En España no íbamos a ser menos. Y si hace unos meses fue motivo de chacota pública la propuesta del ministro Escrivá de desarrollar una Cartera Digital Beta (más conocido, por méritos propios, como "pajaporte") para que los visitantes de páginas pornográficas verificasen su mayoría de edad mediante credenciales digitales, menos chistoso parece que todo un Juez de la Audiencia Nacional tuviese que rectificar en su pretensión de bloquear Telegram por la constatación de que se alojaban en sus servidores contenidos pirata.

Más preocupante es la adhesión de no pocos opinadores y ciudadanos a la propuesta del fiscal Miguel Ángel Aguilar de revisar el carácter anónimo del acceso a las redes sociales ante el más que comprensible rechazo a algunos usos políticos o comentarios despreciables que se han hecho sobre el asesinato de un niño en Mocejón.

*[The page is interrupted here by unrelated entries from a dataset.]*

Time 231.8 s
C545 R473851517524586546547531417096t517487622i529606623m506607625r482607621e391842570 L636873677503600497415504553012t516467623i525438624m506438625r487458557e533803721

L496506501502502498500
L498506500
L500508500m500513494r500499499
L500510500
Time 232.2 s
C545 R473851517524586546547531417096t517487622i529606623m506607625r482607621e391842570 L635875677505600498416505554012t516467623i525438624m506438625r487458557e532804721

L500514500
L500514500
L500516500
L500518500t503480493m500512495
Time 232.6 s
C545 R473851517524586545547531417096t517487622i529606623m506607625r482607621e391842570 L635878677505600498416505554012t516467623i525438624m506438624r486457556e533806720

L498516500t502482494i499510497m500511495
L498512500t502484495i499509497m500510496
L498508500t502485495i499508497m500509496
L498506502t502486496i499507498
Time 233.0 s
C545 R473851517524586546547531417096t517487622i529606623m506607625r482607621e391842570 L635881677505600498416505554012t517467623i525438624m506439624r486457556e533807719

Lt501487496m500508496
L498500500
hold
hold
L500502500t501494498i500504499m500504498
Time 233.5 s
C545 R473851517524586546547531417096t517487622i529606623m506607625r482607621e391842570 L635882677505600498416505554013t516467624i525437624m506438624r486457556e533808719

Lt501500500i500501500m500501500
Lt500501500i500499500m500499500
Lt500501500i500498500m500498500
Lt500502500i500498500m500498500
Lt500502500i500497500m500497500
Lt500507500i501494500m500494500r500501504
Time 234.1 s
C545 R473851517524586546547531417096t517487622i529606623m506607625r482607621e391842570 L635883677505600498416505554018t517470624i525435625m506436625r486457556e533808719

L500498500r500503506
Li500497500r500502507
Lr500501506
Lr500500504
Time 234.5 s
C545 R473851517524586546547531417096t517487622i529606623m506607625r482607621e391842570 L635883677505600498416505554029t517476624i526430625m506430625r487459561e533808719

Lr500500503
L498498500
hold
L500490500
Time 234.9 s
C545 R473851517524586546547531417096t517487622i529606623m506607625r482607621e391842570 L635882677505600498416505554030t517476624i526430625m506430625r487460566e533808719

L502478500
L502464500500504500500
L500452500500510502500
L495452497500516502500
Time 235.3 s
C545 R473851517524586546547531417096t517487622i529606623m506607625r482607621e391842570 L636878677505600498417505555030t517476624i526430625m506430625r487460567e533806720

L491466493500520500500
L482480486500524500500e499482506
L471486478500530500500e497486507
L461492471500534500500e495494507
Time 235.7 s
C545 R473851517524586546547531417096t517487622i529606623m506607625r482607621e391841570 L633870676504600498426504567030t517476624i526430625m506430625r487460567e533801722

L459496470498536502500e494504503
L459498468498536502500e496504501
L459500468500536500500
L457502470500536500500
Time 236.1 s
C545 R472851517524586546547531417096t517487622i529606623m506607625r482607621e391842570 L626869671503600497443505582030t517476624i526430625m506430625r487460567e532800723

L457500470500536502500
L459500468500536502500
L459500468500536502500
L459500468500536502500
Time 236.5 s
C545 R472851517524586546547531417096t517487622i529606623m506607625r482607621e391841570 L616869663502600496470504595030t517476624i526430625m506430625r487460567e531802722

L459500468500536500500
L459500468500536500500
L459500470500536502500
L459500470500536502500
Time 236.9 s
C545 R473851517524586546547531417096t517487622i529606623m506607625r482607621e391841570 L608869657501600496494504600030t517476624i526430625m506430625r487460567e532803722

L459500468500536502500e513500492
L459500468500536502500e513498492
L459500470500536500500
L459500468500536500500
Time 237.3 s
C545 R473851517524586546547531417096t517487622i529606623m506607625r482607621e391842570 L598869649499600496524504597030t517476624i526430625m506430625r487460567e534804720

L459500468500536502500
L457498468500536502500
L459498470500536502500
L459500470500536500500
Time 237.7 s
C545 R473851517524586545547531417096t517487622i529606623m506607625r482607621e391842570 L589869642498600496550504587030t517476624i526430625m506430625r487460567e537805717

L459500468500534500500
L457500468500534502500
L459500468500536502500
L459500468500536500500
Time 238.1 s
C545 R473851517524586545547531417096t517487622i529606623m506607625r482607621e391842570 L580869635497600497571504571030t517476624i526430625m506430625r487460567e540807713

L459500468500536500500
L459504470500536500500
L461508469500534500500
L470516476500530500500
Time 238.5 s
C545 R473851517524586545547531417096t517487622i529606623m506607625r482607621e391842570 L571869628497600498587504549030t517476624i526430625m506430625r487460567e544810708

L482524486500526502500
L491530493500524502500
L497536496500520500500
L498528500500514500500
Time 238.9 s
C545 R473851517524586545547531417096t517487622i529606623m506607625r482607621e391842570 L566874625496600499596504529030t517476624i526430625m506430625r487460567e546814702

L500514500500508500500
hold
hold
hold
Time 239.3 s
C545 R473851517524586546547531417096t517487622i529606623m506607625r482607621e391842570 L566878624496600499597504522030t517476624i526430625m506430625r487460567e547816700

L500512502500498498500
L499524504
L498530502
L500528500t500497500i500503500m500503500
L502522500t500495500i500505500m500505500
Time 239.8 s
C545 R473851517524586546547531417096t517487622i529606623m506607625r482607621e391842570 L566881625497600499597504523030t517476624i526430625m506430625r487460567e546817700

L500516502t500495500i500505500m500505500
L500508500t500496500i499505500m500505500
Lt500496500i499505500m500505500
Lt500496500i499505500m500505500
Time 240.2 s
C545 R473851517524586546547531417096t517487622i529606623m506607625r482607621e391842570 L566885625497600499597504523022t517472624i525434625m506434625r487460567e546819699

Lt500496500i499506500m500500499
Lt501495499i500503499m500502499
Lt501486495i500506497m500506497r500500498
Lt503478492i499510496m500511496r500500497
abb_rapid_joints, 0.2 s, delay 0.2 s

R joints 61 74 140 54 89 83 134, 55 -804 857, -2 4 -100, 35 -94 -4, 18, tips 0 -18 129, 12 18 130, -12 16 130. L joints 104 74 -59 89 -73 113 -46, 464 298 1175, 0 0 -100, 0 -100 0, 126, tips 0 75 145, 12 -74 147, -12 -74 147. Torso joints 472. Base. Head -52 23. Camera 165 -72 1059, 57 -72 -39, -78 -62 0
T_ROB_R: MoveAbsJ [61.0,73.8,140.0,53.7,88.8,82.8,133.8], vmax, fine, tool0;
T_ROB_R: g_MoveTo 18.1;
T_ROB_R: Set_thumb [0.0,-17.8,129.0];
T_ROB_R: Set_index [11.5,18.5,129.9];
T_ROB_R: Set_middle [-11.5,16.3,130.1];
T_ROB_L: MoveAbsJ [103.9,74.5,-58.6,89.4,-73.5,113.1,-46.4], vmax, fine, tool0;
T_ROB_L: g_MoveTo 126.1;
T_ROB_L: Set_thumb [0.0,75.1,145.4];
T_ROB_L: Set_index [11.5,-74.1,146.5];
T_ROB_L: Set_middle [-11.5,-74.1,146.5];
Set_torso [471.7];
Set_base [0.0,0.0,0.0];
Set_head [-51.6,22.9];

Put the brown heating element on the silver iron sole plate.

De nuevo, la propuesta no es original. La pretensión de un acceso mediante algún tipo de credencial digital pública (habitualmente, la exigencia de registrar el DNI en la red social al crearse el perfil) es una vieja mala idea de la que nos salvará, muy probablemente, su ineficacia.

Sólo alguien con una infinita confianza en la Administración y en la pedagogía podría pensar cabalmente que esos datos públicos quedarán intactos para usos torticeros o hackeos, que nadie nunca los empleará para "moderar" discursos incómodos o que es posible retener una amplia libertad de expresión reduciendo hasta tal punto sus peligros.

Nuestro tiempo es proclive a que, de una comprensible indignación y búsqueda de seguridad, emerja una visión odiosa de la libertad que procuran las redes. Se va haciendo urgente poner diques para que la necesidad de moderación no sirva de cobijo a la censura.

*** Pedro Lecanda es escritor y jurista especializado en responsabilidad de plataformas digitales.